SPACE AND COSMIC RAY PHYSICS SEMINAR

University of Maryland
Atlantic Building, Room 2400 4:30 PM Monday, February 28, 2011
Coffee, Tea & Snacks 4:15-4:30 PM

Mr. Yi-Hsin Liu
University of Maryland

The kinetic structure of collisionless slow shocks

A 2-D Riemann problem in Particle-In-Cell simulations is designed to study the development and dynamics of the slow shocks that are thought to form at the boundaries of reconnection exhausts. Unanswered questions remain concerning the kinetic structure of such shocks in a collisionless plasma and the associated mechanisms leading to particle heating (such as suggested in the context of solar flares and the solar wind). Simulations are carried out for varying ratios of normal magnetic field to the transverse upstream magnetic field ( i.e., propagation angle with respect to the upstream magnetic field). When the angle is sufficiently oblique, the simulations reveal a large firehose-sense (P|| > P) temperature anisotropy in the downstream region, accompanied by a transition from a coplanar slow shock to a non-coplanar rotational mode. In the downstream region the firehose stability parameter ε = 1 - μ0(P|| - P) / B2 tends to lock into 0.25. This balance arises from the competition between counterstreaming ions, which drives ε down, and the scattering due to ion inertial scale waves, which are driven unstable by the downstream rotational wave. At very oblique propagating angles, 2-D turbulence also develops in the downstream region.
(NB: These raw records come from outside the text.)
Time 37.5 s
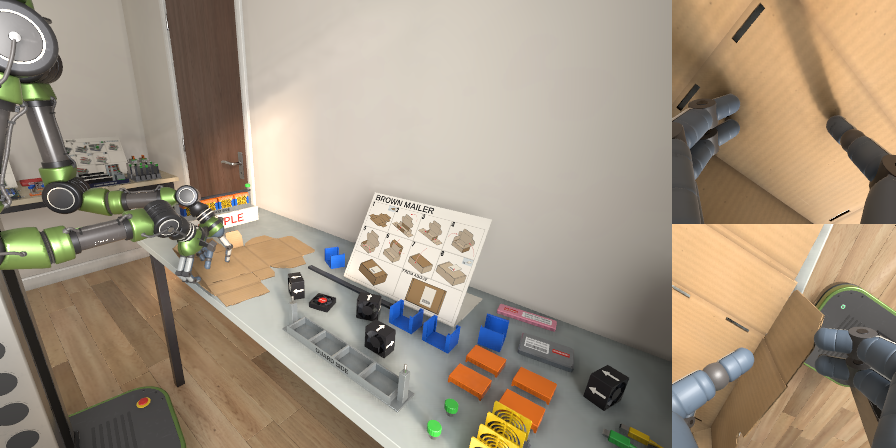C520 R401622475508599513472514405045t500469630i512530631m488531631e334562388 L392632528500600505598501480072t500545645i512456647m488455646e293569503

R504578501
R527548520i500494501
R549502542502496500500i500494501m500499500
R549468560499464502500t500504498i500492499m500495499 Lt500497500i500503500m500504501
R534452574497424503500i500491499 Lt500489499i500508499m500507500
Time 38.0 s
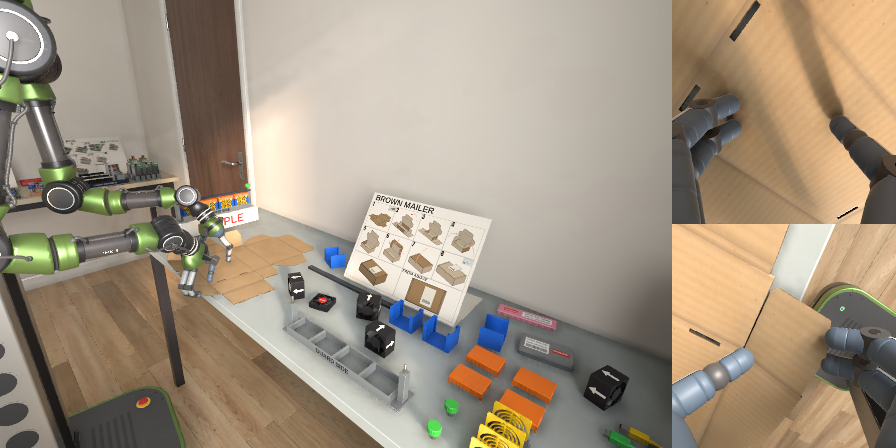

An explanation for the critical value 0.25 is proposed by examining anisotropic fluid theories, in particular the Anisotropic Derivative Nonlinear-Schrödinger-Burgers equations, with an intuitive model of the energy closure for the downstream counterstreaming ions. The anisotropy value of 0.25 is significant because it is closely related to the location where the slow and intermediate waves propagate at the same speed, and corresponds to the lower bound of the coplanar to non-coplanr transition that occurs inside a compound slow shock(SS)/rotational discontinuity(RD) wave. This work implies that it is a pair of compound SS/RD waves that bound the reconnection outflow, instead of a pair of switch-off slow shocks as in Petschek's model. This fact might explain the rareness of the in-situ observation of Petschek-reconnection-associated slow shocks.